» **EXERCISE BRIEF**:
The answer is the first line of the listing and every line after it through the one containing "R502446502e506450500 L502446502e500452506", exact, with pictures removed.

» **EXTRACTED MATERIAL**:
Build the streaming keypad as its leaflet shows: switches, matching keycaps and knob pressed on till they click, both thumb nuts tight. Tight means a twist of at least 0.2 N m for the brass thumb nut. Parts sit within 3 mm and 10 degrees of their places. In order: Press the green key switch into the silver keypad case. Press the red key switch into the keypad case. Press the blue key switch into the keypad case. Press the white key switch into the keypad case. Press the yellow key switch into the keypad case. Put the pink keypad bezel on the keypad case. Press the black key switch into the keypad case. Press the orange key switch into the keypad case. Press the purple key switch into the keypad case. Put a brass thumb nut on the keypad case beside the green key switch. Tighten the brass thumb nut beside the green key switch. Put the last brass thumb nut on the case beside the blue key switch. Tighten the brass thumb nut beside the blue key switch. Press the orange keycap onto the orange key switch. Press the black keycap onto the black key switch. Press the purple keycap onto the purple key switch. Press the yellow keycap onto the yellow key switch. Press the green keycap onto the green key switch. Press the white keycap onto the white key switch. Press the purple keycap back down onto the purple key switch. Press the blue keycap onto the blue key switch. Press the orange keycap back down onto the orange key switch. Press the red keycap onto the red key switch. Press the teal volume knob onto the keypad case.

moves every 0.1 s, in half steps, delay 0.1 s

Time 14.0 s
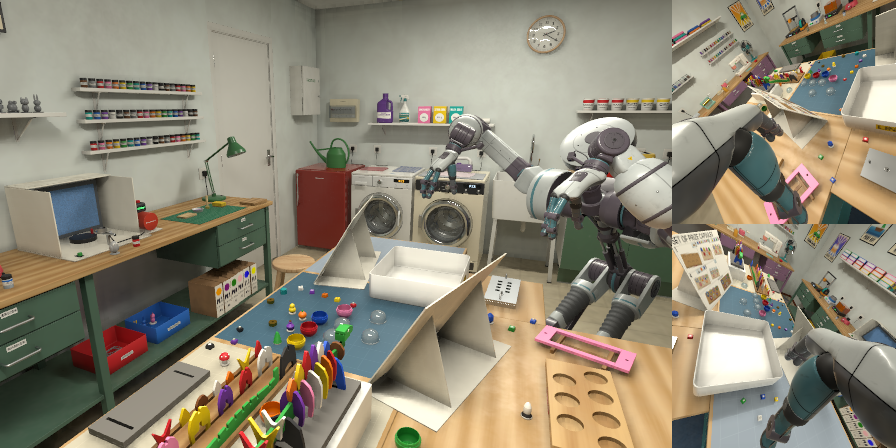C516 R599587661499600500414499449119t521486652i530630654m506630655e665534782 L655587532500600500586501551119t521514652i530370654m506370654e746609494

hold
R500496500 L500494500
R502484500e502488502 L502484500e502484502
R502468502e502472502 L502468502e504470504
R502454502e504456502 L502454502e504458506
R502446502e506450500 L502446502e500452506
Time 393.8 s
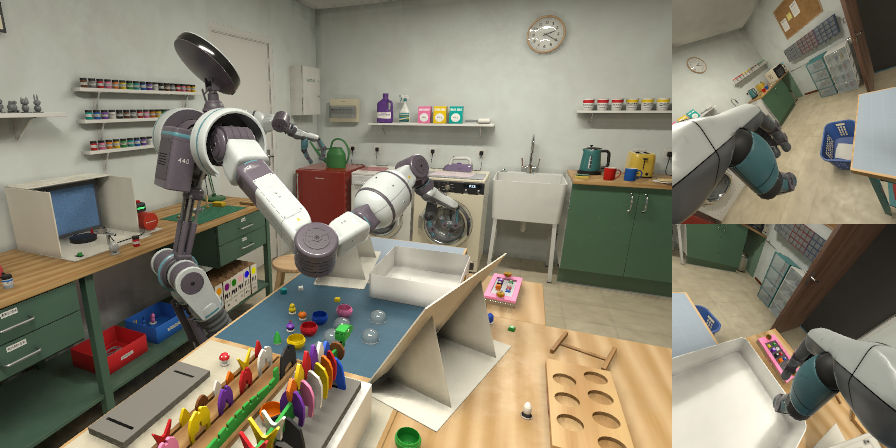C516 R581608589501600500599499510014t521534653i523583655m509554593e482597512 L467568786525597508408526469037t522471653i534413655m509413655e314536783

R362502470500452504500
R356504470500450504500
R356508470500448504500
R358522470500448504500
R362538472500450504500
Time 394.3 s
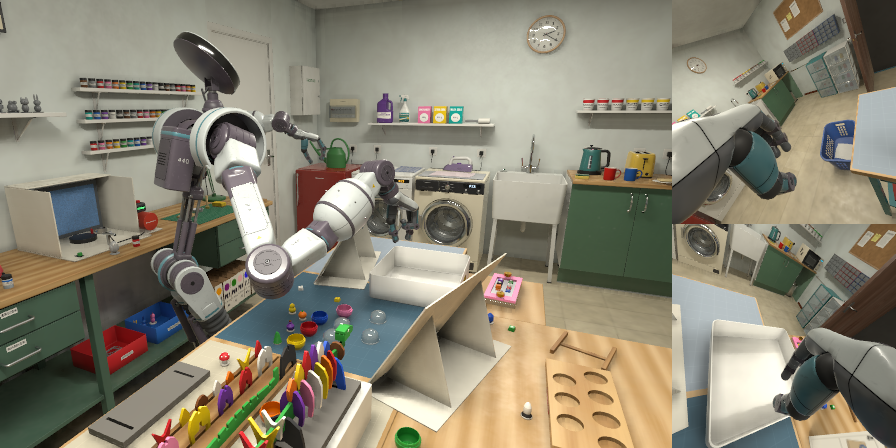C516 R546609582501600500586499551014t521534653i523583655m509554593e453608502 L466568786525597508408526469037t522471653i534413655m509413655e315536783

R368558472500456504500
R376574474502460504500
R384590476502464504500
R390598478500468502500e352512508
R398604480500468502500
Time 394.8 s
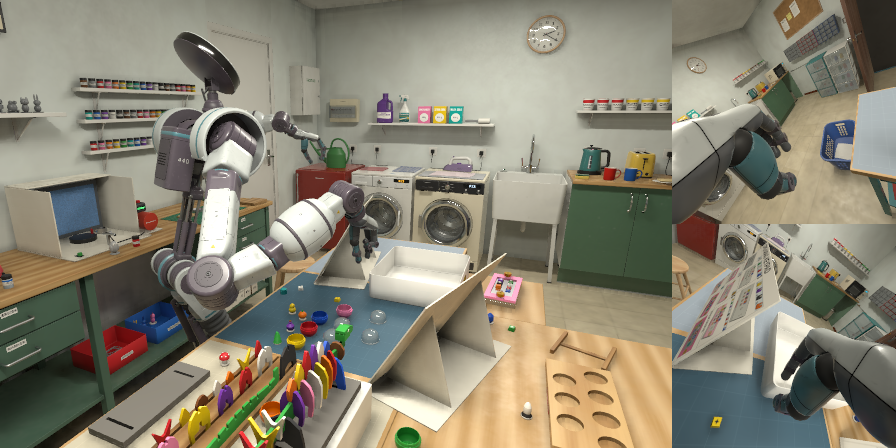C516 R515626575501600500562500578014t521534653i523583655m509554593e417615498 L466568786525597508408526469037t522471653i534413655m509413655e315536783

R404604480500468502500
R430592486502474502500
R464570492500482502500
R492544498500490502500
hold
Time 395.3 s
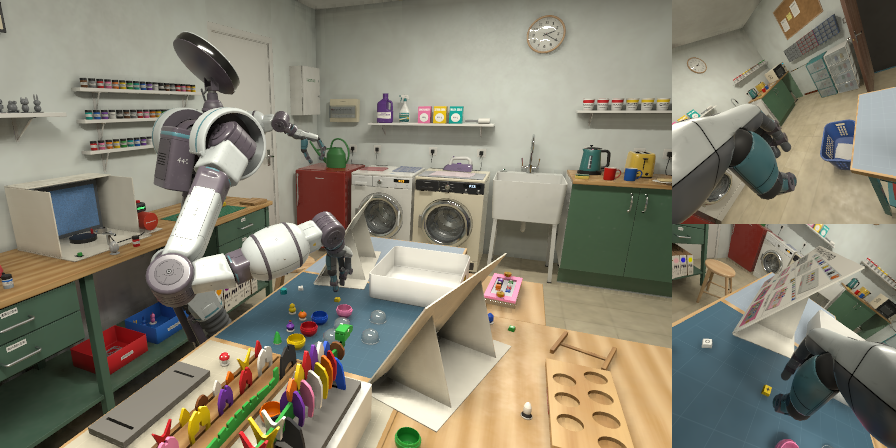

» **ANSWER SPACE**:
Build the streaming keypad as its leaflet shows: switches, matching keycaps and knob pressed on till they click, both thumb nuts tight. Tight means a twist of at least 0.2 N m for the brass thumb nut. Parts sit within 3 mm and 10 degrees of their places. In order: Press the green key switch into the silver keypad case. Press the red key switch into the keypad case. Press the blue key switch into the keypad case. Press the white key switch into the keypad case. Press the yellow key switch into the keypad case. Put the pink keypad bezel on the keypad case. Press the black key switch into the keypad case. Press the orange key switch into the keypad case. Press the purple key switch into the keypad case. Put a brass thumb nut on the keypad case beside the green key switch. Tighten the brass thumb nut beside the green key switch. Put the last brass thumb nut on the case beside the blue key switch. Tighten the brass thumb nut beside the blue key switch. Press the orange keycap onto the orange key switch. Press the black keycap onto the black key switch. Press the purple keycap onto the purple key switch. Press the yellow keycap onto the yellow key switch. Press the green keycap onto the green key switch. Press the white keycap onto the white key switch. Press the purple keycap back down onto the purple key switch. Press the blue keycap onto the blue key switch. Press the orange keycap back down onto the orange key switch. Press the red keycap onto the red key switch. Press the teal volume knob onto the keypad case.

moves every 0.1 s, in half steps, delay 0.1 s

Time 14.0 s
C516 R599587661499600500414499449119t521486652i530630654m506630655e665534782 L655587532500600500586501551119t521514652i530370654m506370654e746609494

hold
R500496500 L500494500
R502484500e502488502 L502484500e502484502
R502468502e502472502 L502468502e504470504
R502454502e504456502 L502454502e504458506
R502446502e506450500 L502446502e500452506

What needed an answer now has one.